As a side note, I didn’t promise 5-star accommodations. I distinctly remember promising a bed and a bathroom, kitchen and laundry privileges.

She nearly ruined my washer with using too much fabric softener and when I asked her to not use it again, she did anyway. It took me two days to clean out my washer after she left because the inside of it was covered in a sticky blue sludge that smelled just like her fabric softener. And I was allergic to it. when I did my laundry, inevitably, it coated my clothes. I had places that itched that I really didn’t want to scratch in public. I told her this. She didn’t care.

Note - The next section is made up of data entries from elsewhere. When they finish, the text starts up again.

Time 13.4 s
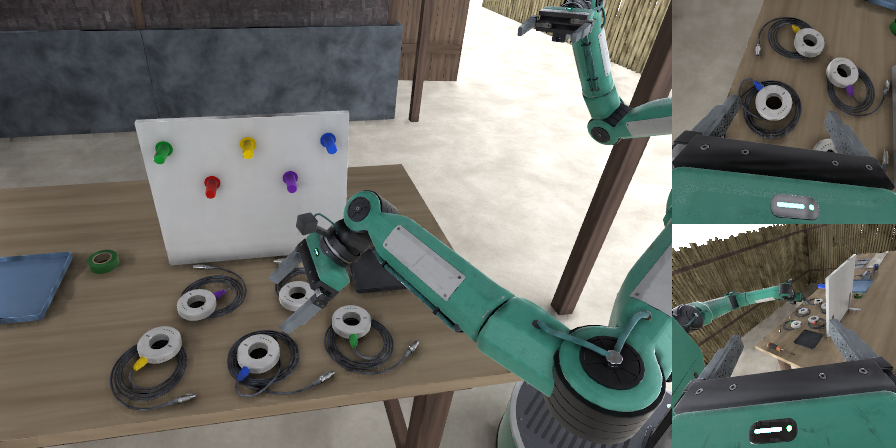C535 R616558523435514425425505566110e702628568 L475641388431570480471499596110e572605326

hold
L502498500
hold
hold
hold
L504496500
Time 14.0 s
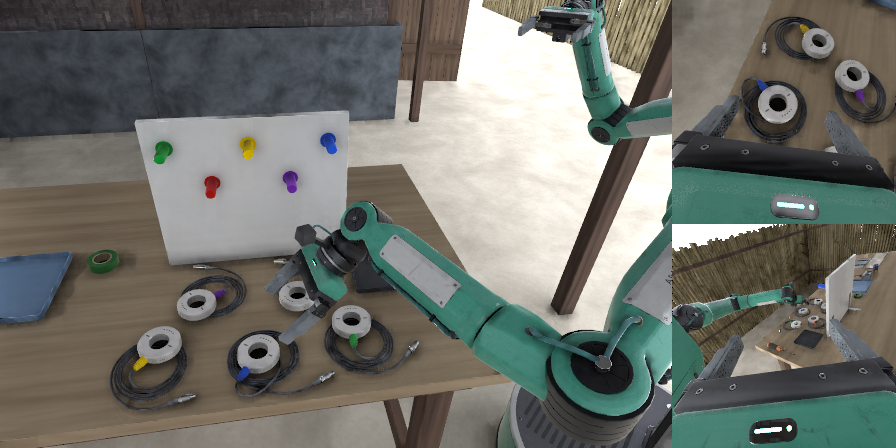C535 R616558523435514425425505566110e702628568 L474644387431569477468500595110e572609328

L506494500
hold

And then, the day before she left, she once again accused me of going into her room. My patience snapped and I suggested (loudly) that she check her camera footage. I suggested she stop making the accusation because if she asked me five months from now, I would tell her the same thing. “I did not go into her room!” I told her that if I HAD to do into her room for some reason, like the house was on fire, I would text her to let her know. I told her I never wanted to hear that accusation, again. She said, “All I want is peace.” I replied, “Then, stop your paranoid accusations and figure out, once and for all time, that I don’t care what is in your room and I have no burning desire to hang out in there when you are not home. I have a life and none of it includes looking around your bedroom.” My tirade was skillfully sprinkled with a few foul words and much longer than I included in this post.

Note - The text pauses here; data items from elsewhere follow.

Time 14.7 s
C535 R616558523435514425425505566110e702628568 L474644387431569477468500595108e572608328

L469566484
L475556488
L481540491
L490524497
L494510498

She moved out the next day.

And after she left, I knew why she didn’t want me in her room and was so freaking paranoid about it. She robbed me blind. She must have had a pile of my things in a corner and she was afraid I would see them. The list of things she stole from me is as follows and in no way complete: sheets for the bed she slept on, 2 brand new pillows, the pulls from the ceiling fan, the light bulbs out of the ceiling fan, the bathroom set of cup, toothbrush holder and soap dish, a walking cane, a blanket I crocheted for her that she was supposed to pay for, another blanket I let her borrow, a 25 gallon plastic tote I let her borrow, a hammer, several screwdrivers, a cordless drill, kitchen utensils, an umbrella, and the key to the front door.

She robbed me blind.

Then she told one of my neighbors, who asked her why she was moving, that I kept going into her room when she wasn’t home and she had camera footage to prove it. That statement made her a liar as well as a thief, because there is no camera footage of me going into her bedroom because I never did.

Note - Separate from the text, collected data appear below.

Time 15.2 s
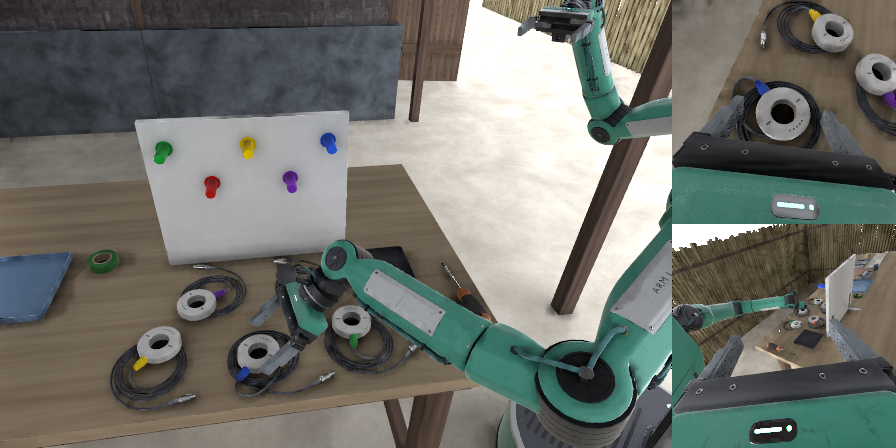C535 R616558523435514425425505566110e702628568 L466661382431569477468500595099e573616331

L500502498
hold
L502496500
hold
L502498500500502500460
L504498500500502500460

And I don’t want to even discuss how nasty the bedroom and bathroom was right after she moved.

The Lessons I Learned

  • I will not invite someone I don’t know to live in my house, again.
  • And if I ever decide that someone can move into my spare room, they will give me a hefty deposit that I will NOT return until about 30 days after they have left and I have had time to assess anything stolen from me.
  • I will immediately evict anyone who starts to complain about my house.
  • I will not renegotiate the rent once it is agreed upon.
  • I will add $150 non-refundable key deposit and change the lock the same day a new tenant moves out.
  • I will not try to be a “nice” landlady, again.